A long-suffering Clovis makes a leap into radiopharmaceuticals, paying $12M in cash to beef up the pipeline
In the 17 months since Clovis won an approval for their PARP drug Rubraca, the reality of anemic sales revenue against a backdrop of major league competition has crushed its shares and raised doubts about its future. So now it’s going about the business of adding new candidates to the pipeline that might help inspire some renewed enthusiasm for the company.
Monday morning Clovis reported that it is handing over $12 million in upfront payments to Berlin-based 3B Pharmaceuticals to nab rights to preclinical radiopharmaceuticals. And the Boulder, CO-based biotech says it plans to steer the first drug to the clinic in the second half of next year.
Their new target is fibroblast activation protein alpha, or FAP, which is expressed on a broad range of tumors. Researchers at Clovis plan to expand on that with additional drugs spawned on the 3BP platform, as the US biotech takes responsibility for covering the work of a “limited” number of the German company’s investigators. 3BP is keeping European rights to their drugs, while Clovis takes the US and most of the rest of the world.
Two years ago, when Rubraca was being guided through an added FDA approval, investors’ hopes were running high on Clovis. But in its latest quarterly update the company conceded that it managed to eke out only $33 million in sales. AstraZeneca has dominated the PARP field, though GSK believes they can break out of their niche after buying Tesaro and compete for a much larger share of the pie. Pfizer is also in the game.
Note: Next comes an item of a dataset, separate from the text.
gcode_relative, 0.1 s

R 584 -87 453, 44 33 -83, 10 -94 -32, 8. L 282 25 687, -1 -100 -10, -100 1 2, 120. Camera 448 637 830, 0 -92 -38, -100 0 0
Novartis has helped spotlight the radiopharmaceutical field with a series of new investments. Late last year, weeks after the pharma giant snapped up Endocyte and its radioisotope drug Lu-PSMA-617 in a $2.1 billion deal — adding it to the Advanced Accelerator Applications group it acquired a little more than a year ago for $3.9 billion — its dealmaking crew added global rights to a new radiopharmaceutical called FF-10158 for oncology indications.
Clovis, though, has a history of over promising and underperforming. For 4 critical months in 2015, Clovis and its executives — led by CEO Patrick Mahaffy — maintained that their cancer drug roci had performed beautifully in clinical trials, with a 60% efficacy rate that blew the analysts away. That’s what they told investors, raising $298 million with a fat stock price in July of 2015. The SEC called their ORR out as a lie, though Mahaffy and the company were able to settle the charges by paying some light fines.
“Targeted radiopharmaceutical therapy represents a next frontier in oncology drug development, with potential application across multiple tumor types. In particular, FAP represents a very compelling target given its overexpression across numerous tumor types and limited expression in healthy tissue,” said Mahaffy in a statement.